In summary, an array of chemical constituents featuring diverse skeletons were afforded in a bioassay-guided investigation of the plant L. casuarinoides. These chemical compositions (1–10) could be divided into two triterpenes (1 and 2), one steroid (3), three flavonoids (4–6), and four benzene derivatives (7–10). Notably, compounds 3–9 were isolated from the genus Lycopodiastrum for the first time. The mushroom tyrosinase inhibitory activity was assessed for all the isolates.
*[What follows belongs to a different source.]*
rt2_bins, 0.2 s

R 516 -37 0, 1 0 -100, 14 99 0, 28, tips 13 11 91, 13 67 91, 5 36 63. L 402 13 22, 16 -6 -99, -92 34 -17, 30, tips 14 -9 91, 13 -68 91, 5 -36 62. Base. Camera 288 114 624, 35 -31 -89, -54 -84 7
As a result, 6 and 7 showed moderate inhibition (IC₅₀ = 1.90 and 2.43 mM, respectively) that was close to acceptable ranges, though less potent than the positive control kojic acid (IC₅₀ = 0.17 mM). Moreover, in silico experiments disclosed that Lys180, His178, and other amino residues played key roles in the binding modes between compounds 6 and 7 and mushroom tyrosinase. This investigation not only enriched the chemical and biological diversities of the plant L. casuarinoides, but also suggested the utilization of this species as a source of anti-hyperpigmentation formulations in future.
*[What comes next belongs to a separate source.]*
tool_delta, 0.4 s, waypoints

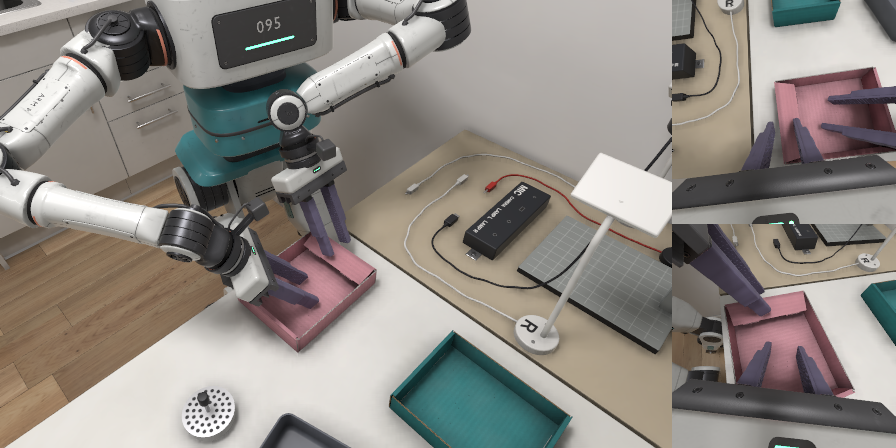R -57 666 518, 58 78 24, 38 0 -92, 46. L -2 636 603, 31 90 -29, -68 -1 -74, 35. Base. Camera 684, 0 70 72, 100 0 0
It might be useful to point out that there were some limitations associated with this study. First, only mushroom tyrosinase was used in our bioassays. Although mushroom tyrosinase has high similarity and homology with human tyrosinase and has been extensively used in the bioassays, it is better to perform inhibitory experiments with human tyrosinase. Second, the mushroom tyrosinase inhibitory bioactivities of compounds 6 and 7 were not strong in this study. Work will be conducted to modify or derivatize compounds 6 and 7 to improve their inhibitory potency. Third, the pharmacological profiles of compounds 6 and 7, including general cytotoxicity, absorption, distribution, metabolism, and excretion, were not measured. Fourth, the solubility, permeability, and formulation feasibility of compounds 6 and 7 and their derivatives in cosmetic products should be investigated in future.